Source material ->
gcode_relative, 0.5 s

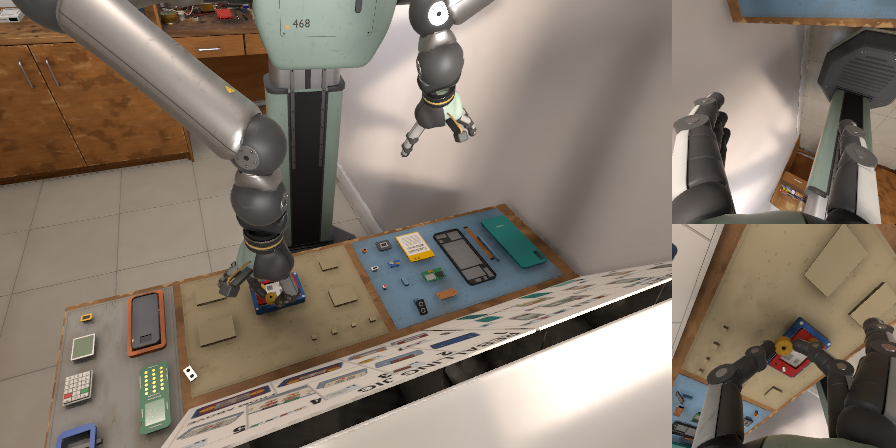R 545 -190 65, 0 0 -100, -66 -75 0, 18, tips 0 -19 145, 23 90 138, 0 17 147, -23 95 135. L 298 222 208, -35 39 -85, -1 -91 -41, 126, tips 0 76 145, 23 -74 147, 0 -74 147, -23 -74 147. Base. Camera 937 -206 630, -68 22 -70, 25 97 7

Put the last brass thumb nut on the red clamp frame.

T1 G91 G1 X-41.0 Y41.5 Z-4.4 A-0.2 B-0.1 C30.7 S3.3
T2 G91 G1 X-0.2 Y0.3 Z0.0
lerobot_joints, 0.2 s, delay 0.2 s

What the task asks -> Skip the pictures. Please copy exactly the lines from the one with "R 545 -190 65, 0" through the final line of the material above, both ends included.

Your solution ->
R 545 -190 65, 0 0 -100, -66 -75 0, 18, tips 0 -19 145, 23 90 138, 0 17 147, -23 95 135. L 298 222 208, -35 39 -85, -1 -91 -41, 126, tips 0 76 145, 23 -74 147, 0 -74 147, -23 -74 147. Base. Camera 937 -206 630, -68 22 -70, 25 97 7

Put the last brass thumb nut on the red clamp frame.

T1 G91 G1 X-41.0 Y41.5 Z-4.4 A-0.2 B-0.1 C30.7 S3.3
T2 G91 G1 X-0.2 Y0.3 Z0.0
lerobot_joints, 0.2 s, delay 0.2 s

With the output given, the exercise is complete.